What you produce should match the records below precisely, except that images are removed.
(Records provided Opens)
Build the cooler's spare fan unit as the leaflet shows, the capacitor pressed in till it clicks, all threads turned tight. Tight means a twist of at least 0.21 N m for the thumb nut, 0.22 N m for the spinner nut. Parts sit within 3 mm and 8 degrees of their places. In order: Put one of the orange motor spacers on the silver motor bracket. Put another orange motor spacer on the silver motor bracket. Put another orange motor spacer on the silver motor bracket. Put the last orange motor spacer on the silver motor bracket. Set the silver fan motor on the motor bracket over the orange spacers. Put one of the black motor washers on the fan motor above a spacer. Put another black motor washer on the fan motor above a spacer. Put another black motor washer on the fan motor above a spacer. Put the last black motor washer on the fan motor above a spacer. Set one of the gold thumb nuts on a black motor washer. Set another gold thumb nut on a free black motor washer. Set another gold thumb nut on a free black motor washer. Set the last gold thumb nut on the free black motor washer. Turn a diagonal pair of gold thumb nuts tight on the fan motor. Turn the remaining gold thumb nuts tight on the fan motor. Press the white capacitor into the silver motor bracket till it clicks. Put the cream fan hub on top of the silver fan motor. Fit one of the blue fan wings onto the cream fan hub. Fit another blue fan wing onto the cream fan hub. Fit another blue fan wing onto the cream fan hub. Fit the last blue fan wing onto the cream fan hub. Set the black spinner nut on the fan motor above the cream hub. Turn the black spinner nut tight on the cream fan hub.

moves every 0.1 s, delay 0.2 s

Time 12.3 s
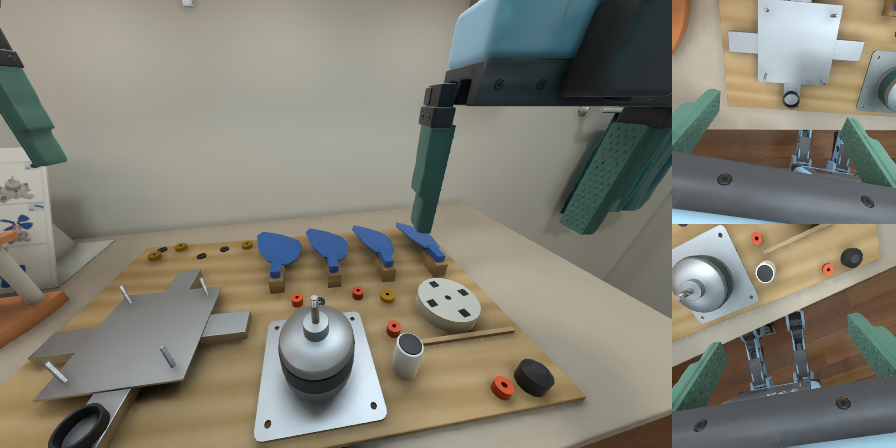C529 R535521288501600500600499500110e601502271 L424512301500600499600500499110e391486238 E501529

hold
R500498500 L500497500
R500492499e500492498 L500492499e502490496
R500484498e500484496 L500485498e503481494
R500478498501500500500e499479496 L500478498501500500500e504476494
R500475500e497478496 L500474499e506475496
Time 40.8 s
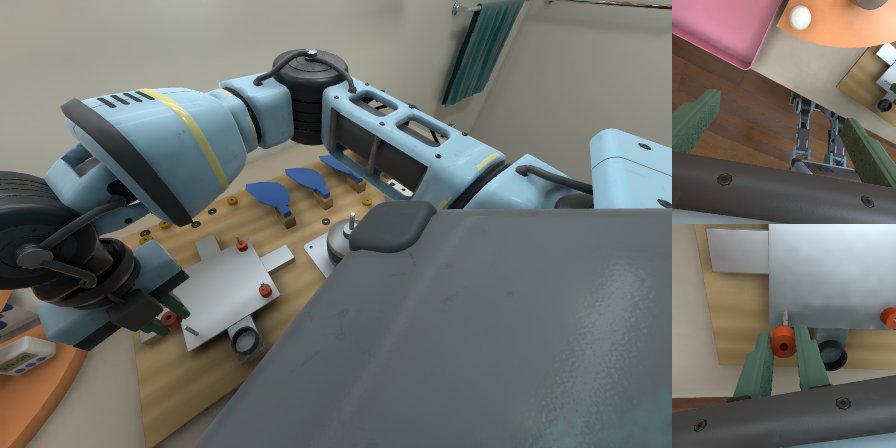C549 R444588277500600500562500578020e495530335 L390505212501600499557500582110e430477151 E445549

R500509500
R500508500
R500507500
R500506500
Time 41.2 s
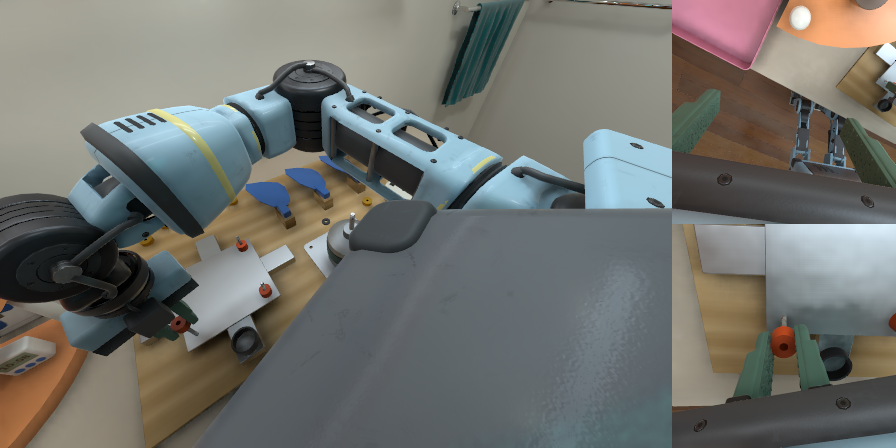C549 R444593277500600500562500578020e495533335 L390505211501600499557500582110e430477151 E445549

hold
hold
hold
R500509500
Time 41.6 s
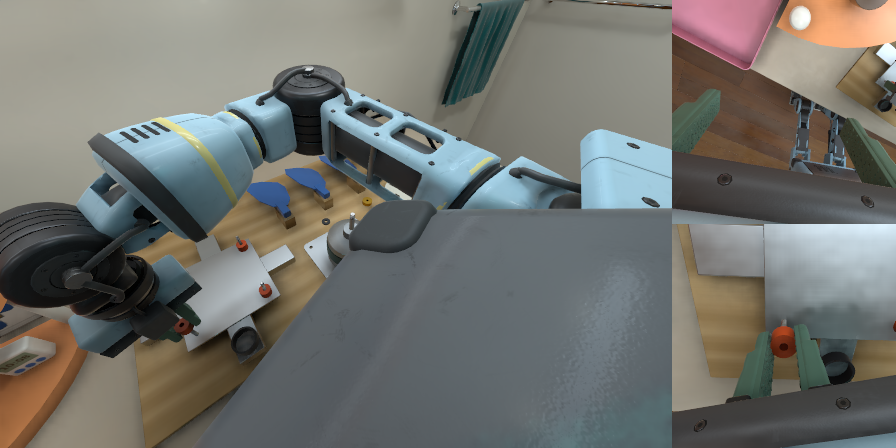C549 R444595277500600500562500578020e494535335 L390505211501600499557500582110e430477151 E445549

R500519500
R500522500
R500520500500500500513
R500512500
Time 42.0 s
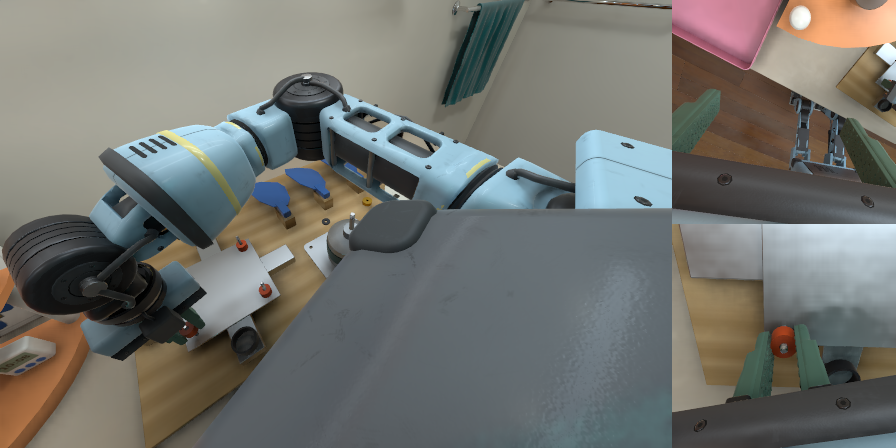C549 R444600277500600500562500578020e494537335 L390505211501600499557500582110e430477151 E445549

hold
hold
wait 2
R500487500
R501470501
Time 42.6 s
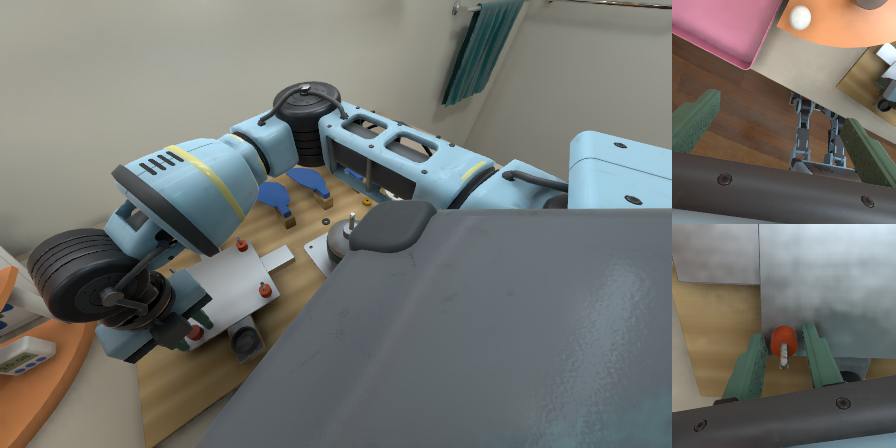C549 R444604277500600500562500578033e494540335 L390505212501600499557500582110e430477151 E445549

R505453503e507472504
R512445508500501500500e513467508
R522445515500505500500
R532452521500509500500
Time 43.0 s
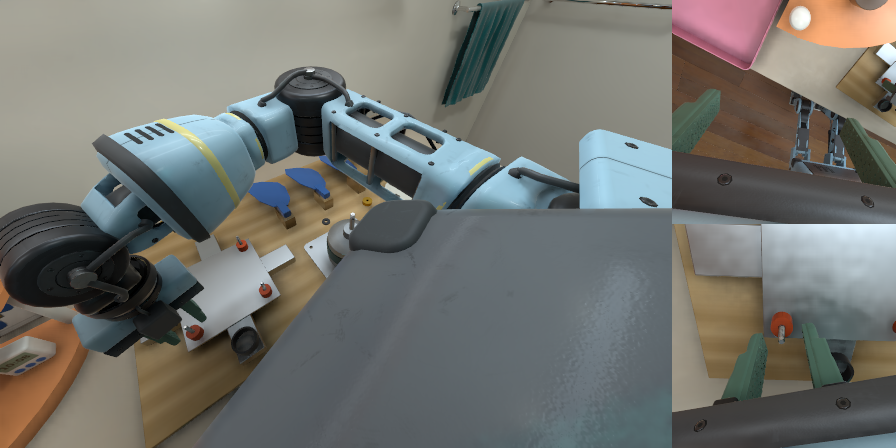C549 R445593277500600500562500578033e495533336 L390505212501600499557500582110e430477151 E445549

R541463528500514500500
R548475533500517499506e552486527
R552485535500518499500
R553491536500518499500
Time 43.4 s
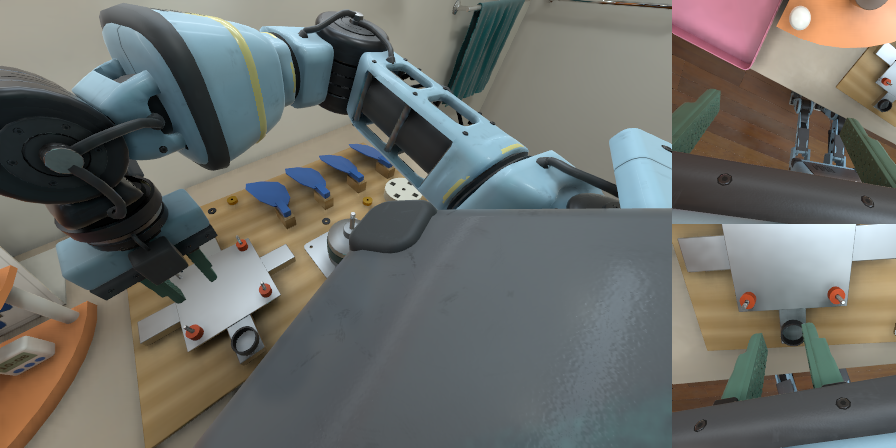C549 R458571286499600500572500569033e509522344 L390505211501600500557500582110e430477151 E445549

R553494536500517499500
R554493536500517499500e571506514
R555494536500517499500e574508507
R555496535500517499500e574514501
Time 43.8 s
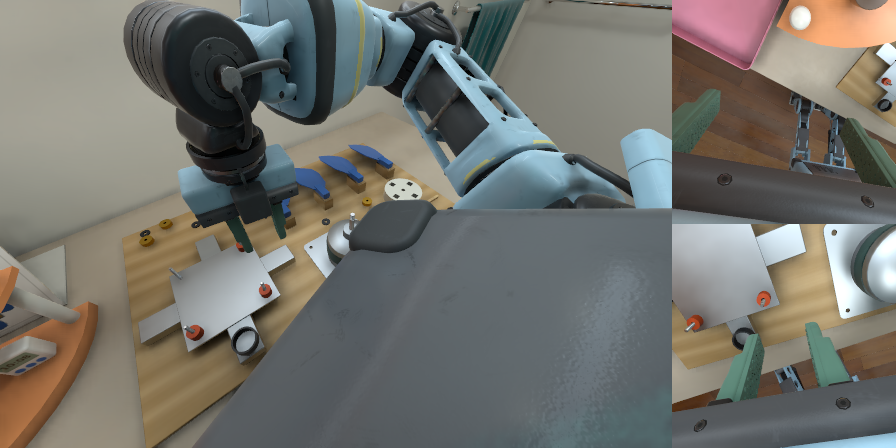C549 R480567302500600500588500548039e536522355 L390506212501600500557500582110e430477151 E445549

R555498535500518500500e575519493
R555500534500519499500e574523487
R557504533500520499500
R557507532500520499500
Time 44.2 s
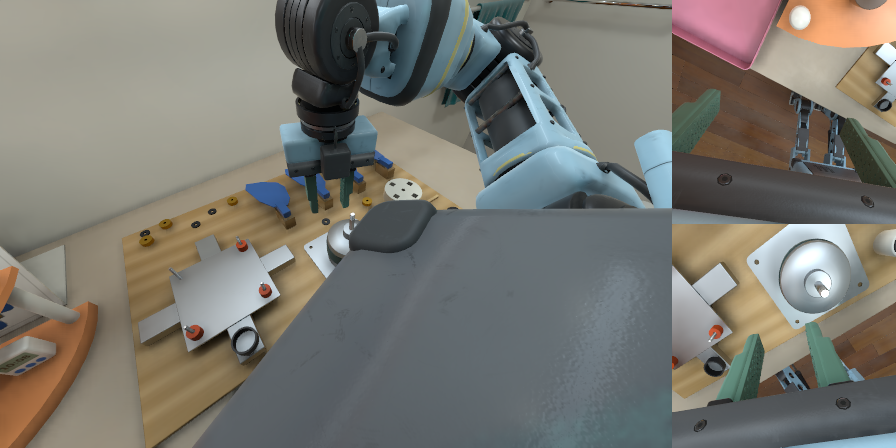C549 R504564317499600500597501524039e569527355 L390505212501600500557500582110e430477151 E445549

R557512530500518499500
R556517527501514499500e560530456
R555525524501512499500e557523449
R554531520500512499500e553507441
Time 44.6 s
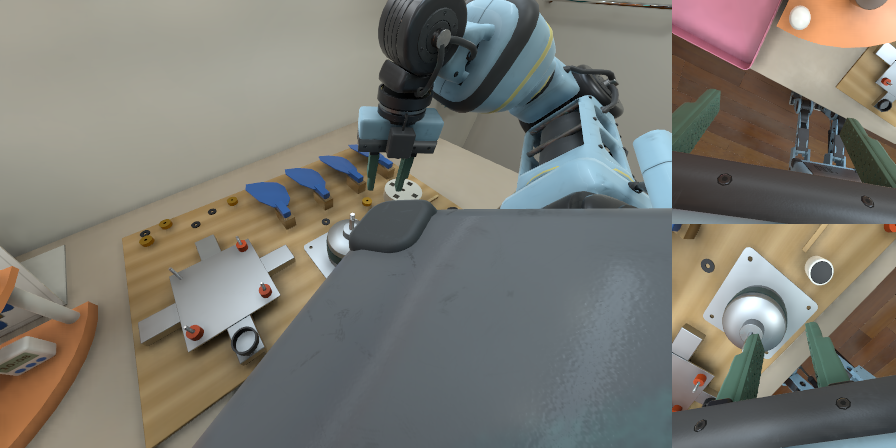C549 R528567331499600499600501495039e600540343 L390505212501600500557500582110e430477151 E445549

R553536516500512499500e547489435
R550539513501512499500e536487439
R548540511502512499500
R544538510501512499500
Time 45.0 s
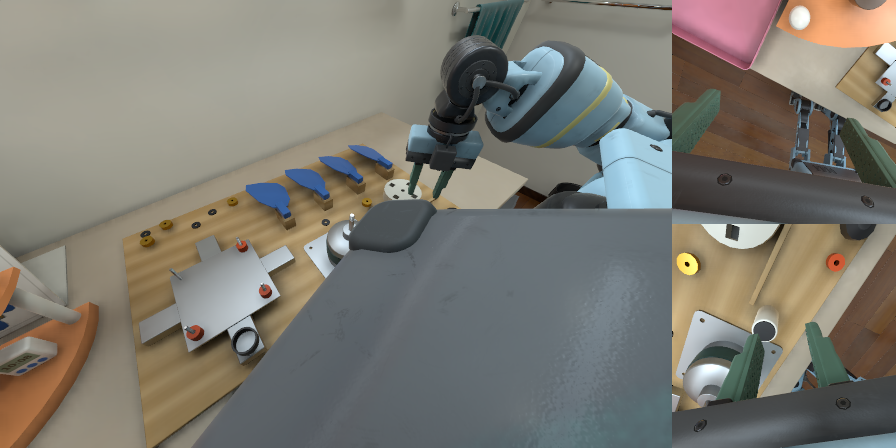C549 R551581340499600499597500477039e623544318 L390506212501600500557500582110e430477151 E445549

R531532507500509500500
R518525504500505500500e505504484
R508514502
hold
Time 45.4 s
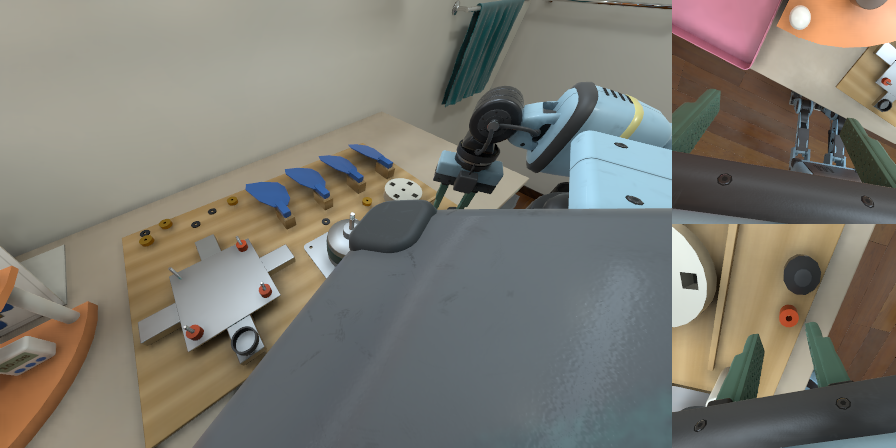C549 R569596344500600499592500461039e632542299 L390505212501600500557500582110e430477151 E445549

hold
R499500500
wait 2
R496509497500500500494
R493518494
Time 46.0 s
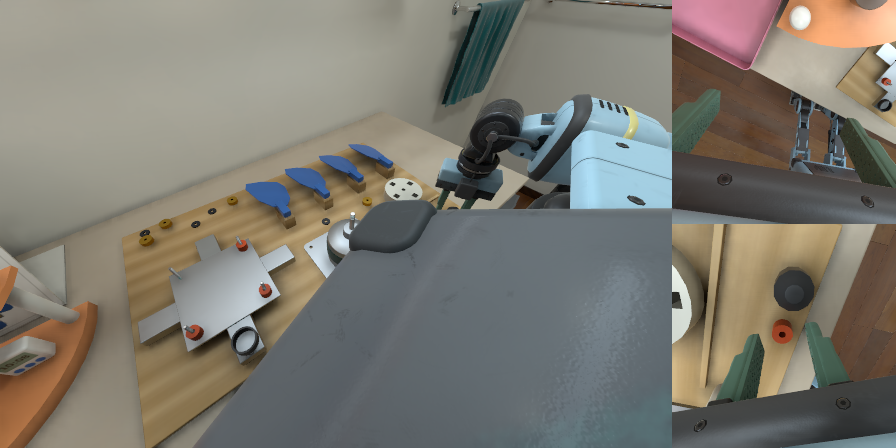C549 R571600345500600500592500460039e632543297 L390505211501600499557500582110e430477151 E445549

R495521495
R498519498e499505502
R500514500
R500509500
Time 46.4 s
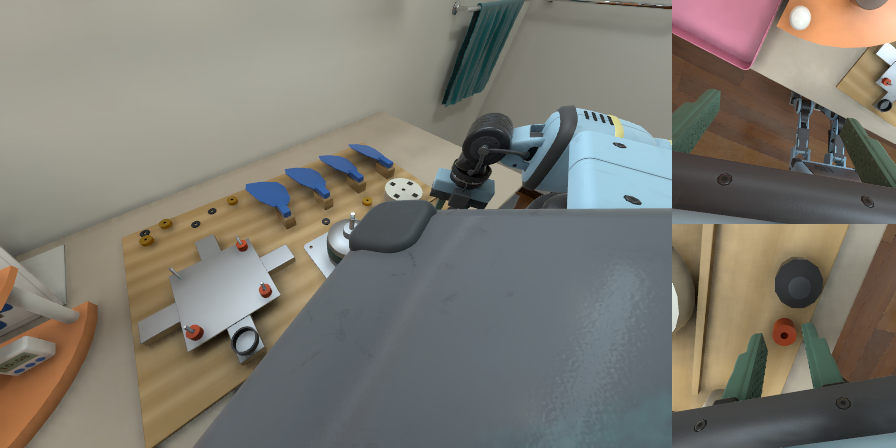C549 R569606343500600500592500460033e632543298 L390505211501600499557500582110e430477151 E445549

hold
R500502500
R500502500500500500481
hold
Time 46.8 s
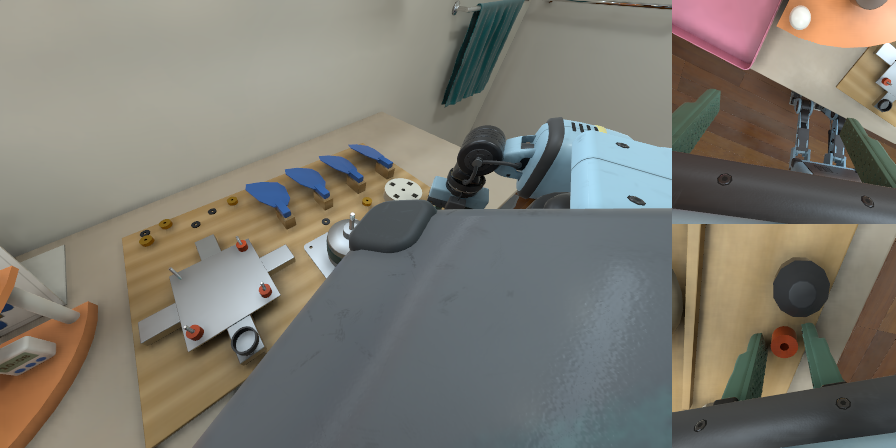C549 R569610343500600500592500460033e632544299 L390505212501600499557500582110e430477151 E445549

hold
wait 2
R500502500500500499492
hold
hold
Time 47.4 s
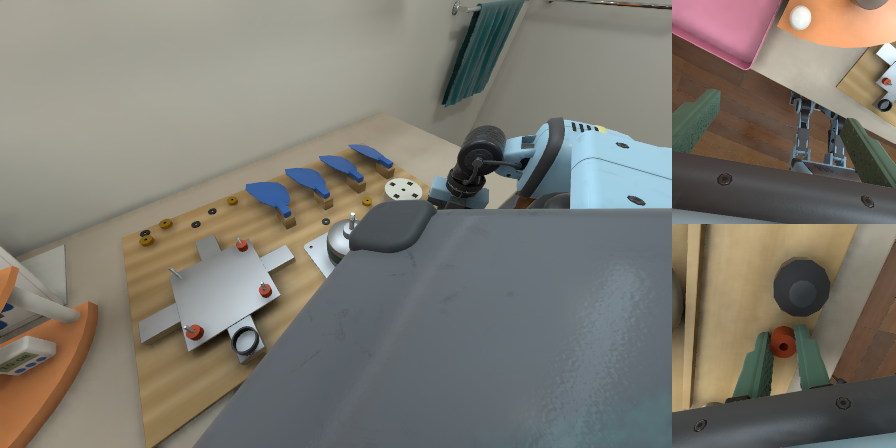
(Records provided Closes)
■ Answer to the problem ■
Build the cooler's spare fan unit as the leaflet shows, the capacitor pressed in till it clicks, all threads turned tight. Tight means a twist of at least 0.21 N m for the thumb nut, 0.22 N m for the spinner nut. Parts sit within 3 mm and 8 degrees of their places. In order: Put one of the orange motor spacers on the silver motor bracket. Put another orange motor spacer on the silver motor bracket. Put another orange motor spacer on the silver motor bracket. Put the last orange motor spacer on the silver motor bracket. Set the silver fan motor on the motor bracket over the orange spacers. Put one of the black motor washers on the fan motor above a spacer. Put another black motor washer on the fan motor above a spacer. Put another black motor washer on the fan motor above a spacer. Put the last black motor washer on the fan motor above a spacer. Set one of the gold thumb nuts on a black motor washer. Set another gold thumb nut on a free black motor washer. Set another gold thumb nut on a free black motor washer. Set the last gold thumb nut on the free black motor washer. Turn a diagonal pair of gold thumb nuts tight on the fan motor. Turn the remaining gold thumb nuts tight on the fan motor. Press the white capacitor into the silver motor bracket till it clicks. Put the cream fan hub on top of the silver fan motor. Fit one of the blue fan wings onto the cream fan hub. Fit another blue fan wing onto the cream fan hub. Fit another blue fan wing onto the cream fan hub. Fit the last blue fan wing onto the cream fan hub. Set the black spinner nut on the fan motor above the cream hub. Turn the black spinner nut tight on the cream fan hub.

moves every 0.1 s, delay 0.2 s

Time 12.3 s
C529 R535521288501600500600499500110e601502271 L424512301500600499600500499110e391486238 E501529

hold
R500498500 L500497500
R500492499e500492498 L500492499e502490496
R500484498e500484496 L500485498e503481494
R500478498501500500500e499479496 L500478498501500500500e504476494
R500475500e497478496 L500474499e506475496
Time 40.8 s
C549 R444588277500600500562500578020e495530335 L390505212501600499557500582110e430477151 E445549

R500509500
R500508500
R500507500
R500506500
Time 41.2 s
C549 R444593277500600500562500578020e495533335 L390505211501600499557500582110e430477151 E445549

hold
hold
hold
R500509500
Time 41.6 s
C549 R444595277500600500562500578020e494535335 L390505211501600499557500582110e430477151 E445549

R500519500
R500522500
R500520500500500500513
R500512500
Time 42.0 s
C549 R444600277500600500562500578020e494537335 L390505211501600499557500582110e430477151 E445549

hold
hold
wait 2
R500487500
R501470501
Time 42.6 s
C549 R444604277500600500562500578033e494540335 L390505212501600499557500582110e430477151 E445549

R505453503e507472504
R512445508500501500500e513467508
R522445515500505500500
R532452521500509500500
Time 43.0 s
C549 R445593277500600500562500578033e495533336 L390505212501600499557500582110e430477151 E445549

R541463528500514500500
R548475533500517499506e552486527
R552485535500518499500
R553491536500518499500
Time 43.4 s
C549 R458571286499600500572500569033e509522344 L390505211501600500557500582110e430477151 E445549

R553494536500517499500
R554493536500517499500e571506514
R555494536500517499500e574508507
R555496535500517499500e574514501
Time 43.8 s
C549 R480567302500600500588500548039e536522355 L390506212501600500557500582110e430477151 E445549

R555498535500518500500e575519493
R555500534500519499500e574523487
R557504533500520499500
R557507532500520499500
Time 44.2 s
C549 R504564317499600500597501524039e569527355 L390505212501600500557500582110e430477151 E445549

R557512530500518499500
R556517527501514499500e560530456
R555525524501512499500e557523449
R554531520500512499500e553507441
Time 44.6 s
C549 R528567331499600499600501495039e600540343 L390505212501600500557500582110e430477151 E445549

R553536516500512499500e547489435
R550539513501512499500e536487439
R548540511502512499500
R544538510501512499500
Time 45.0 s
C549 R551581340499600499597500477039e623544318 L390506212501600500557500582110e430477151 E445549

R531532507500509500500
R518525504500505500500e505504484
R508514502
hold
Time 45.4 s
C549 R569596344500600499592500461039e632542299 L390505212501600500557500582110e430477151 E445549

hold
R499500500
wait 2
R496509497500500500494
R493518494
Time 46.0 s
C549 R571600345500600500592500460039e632543297 L390505211501600499557500582110e430477151 E445549

R495521495
R498519498e499505502
R500514500
R500509500
Time 46.4 s
C549 R569606343500600500592500460033e632543298 L390505211501600499557500582110e430477151 E445549

hold
R500502500
R500502500500500500481
hold
Time 46.8 s
C549 R569610343500600500592500460033e632544299 L390505212501600499557500582110e430477151 E445549

hold
wait 2
R500502500500500499492
hold
hold
Time 47.4 s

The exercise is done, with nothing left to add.